Table 5-1 File I/O and directory operations
Function prototype
Header required
Description and type
int access(const char *path, int
mode);
<unistd.h>
Determines the accessibility of a file. Mode: R_OK, X_OK, F_OK; returns 0 on success or -1 on error.
int chmod(const char *path,
mode_t mode);
<sys/types.h>
<sys/stat.h>
Changes the access
permissions on an already open
file.
Mode: S_ISUID, S_ISGID, S_ISVTX, S_IRWXU, S_IRUSR, S_IWUSR, S_IXUSR, S_IRWXG, S_IRGRP, S_IWGRP, S_IXGRP, S_IRWXO, S_IROTH, S_IWOTH, and S_IXOTH. Returns 0 if the permissions are correct or -1 on error.
int chown(const char *path, uid_t
owner, gid_t group);
<sys/types.h>
<sys/stat.h>
Changes the owner and group of a file.
int close(int fd);
<unistd.h>
Closes a file descriptor. Returns 0 on success or -1 on error.
int dup(int fd);
<unistd.h>
Duplicates an open descriptor. Returns a new file descriptor on success or -1 on error.
int dup2(int fd, int fd2);
<unistd.h>
Duplicates an open descriptor. Returns a new file descriptor on success or -1 on error.
int fchmod(int fd, mode_t mode);
<sys/types.h>
<sys/stat.h>
Changes the mode of a file. Returns 0 on success or -1 on error.
int fchown(int fd, uid_t owner,
gid_t group);
<sys/types.h>
<unistd.h>
Changes the owner and group of
a file. Returns 0 on success or -1 on error.
int fcntl(int fd, int cmd, int arg);
<sys/types.h>
<unistd.h>
<fcntl.h>
Manipulates a file descriptor. Supported commands are F_GETFL, F_DUPFD, F_GETLK, F_SETLK, F_SETLKW, F_GETLK64, F_SETLK64, F_SETLKW64.
int fstat(int fd, struct stat *buf);
<sys/types.h>
<sys>/<stat.h>
Gets the file status. Returns 0 if correct or -1 on error.
int stat64(const char *path, struct
stat64 *buf);
<sys/types.h>
<sys>/<stat.h>
Gets the file status.
int statfs(const char *path, struct
statfs *buf);
<sys/vfs.h>
Gets the file system statistics.
long fstatfs64 (unsigned int fd,
size_t sz, struct statfs64 buf);
<sys/vfs.h>
Gets the file system statistics.
int fsync(int fd);
<unistd.h>
Synchronizes changes to a file. Returns 0 on success or -1 on error.
int ftruncate(int fd, off_t length);
<sys/types.h>
<unistd.h>
Truncates a file to a specified length. Returns 0 on success or -1 on error.

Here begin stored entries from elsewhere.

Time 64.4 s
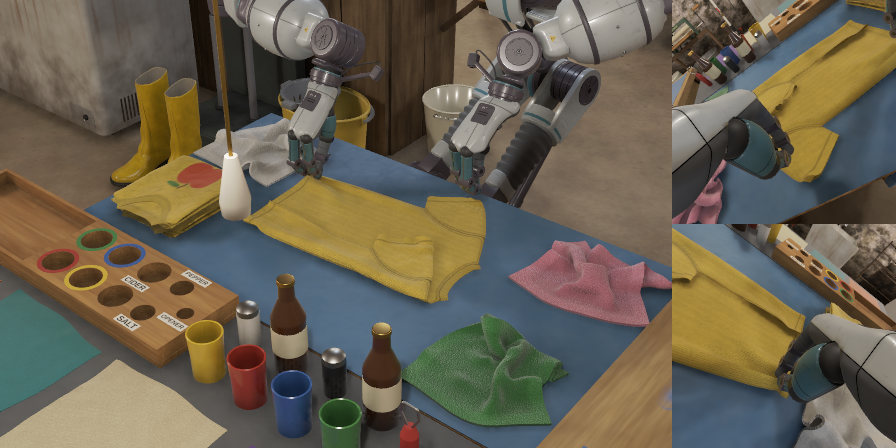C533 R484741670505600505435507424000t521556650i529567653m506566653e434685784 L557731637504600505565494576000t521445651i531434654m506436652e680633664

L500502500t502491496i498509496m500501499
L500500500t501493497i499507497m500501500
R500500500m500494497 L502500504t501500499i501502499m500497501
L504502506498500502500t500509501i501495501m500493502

int ftruncate64(int fildes, off64_t
length);
<unistd.h>
Truncates a file to a specified length for files larger than 2 GB. Returns 0 on success or -1 on error.

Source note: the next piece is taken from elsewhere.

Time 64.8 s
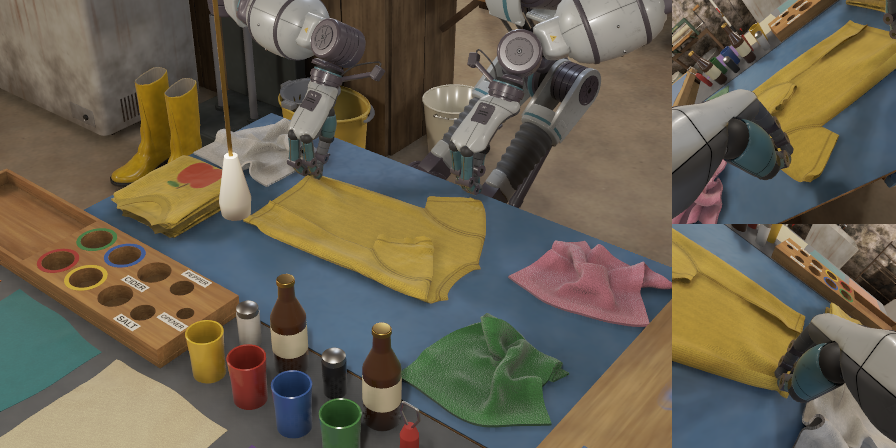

int lchown(const char *path, uid_t
owner, gid_t group);
<sys/types.h>
<unistd.h>
Changes the owner and group of a symbolic link. Returns 0 on success or -1 on error.
int link(const char *existingpath,
const char *newpath);
<unistd.h>
Links to a file. Returns 0 on success or -1 on error.
off_t lseek(int fd, off_t offset, int
whence);
<sys/types.h>
<unistd.h>
Moves the read/write file offset. Returns 0 on success or -1 on error.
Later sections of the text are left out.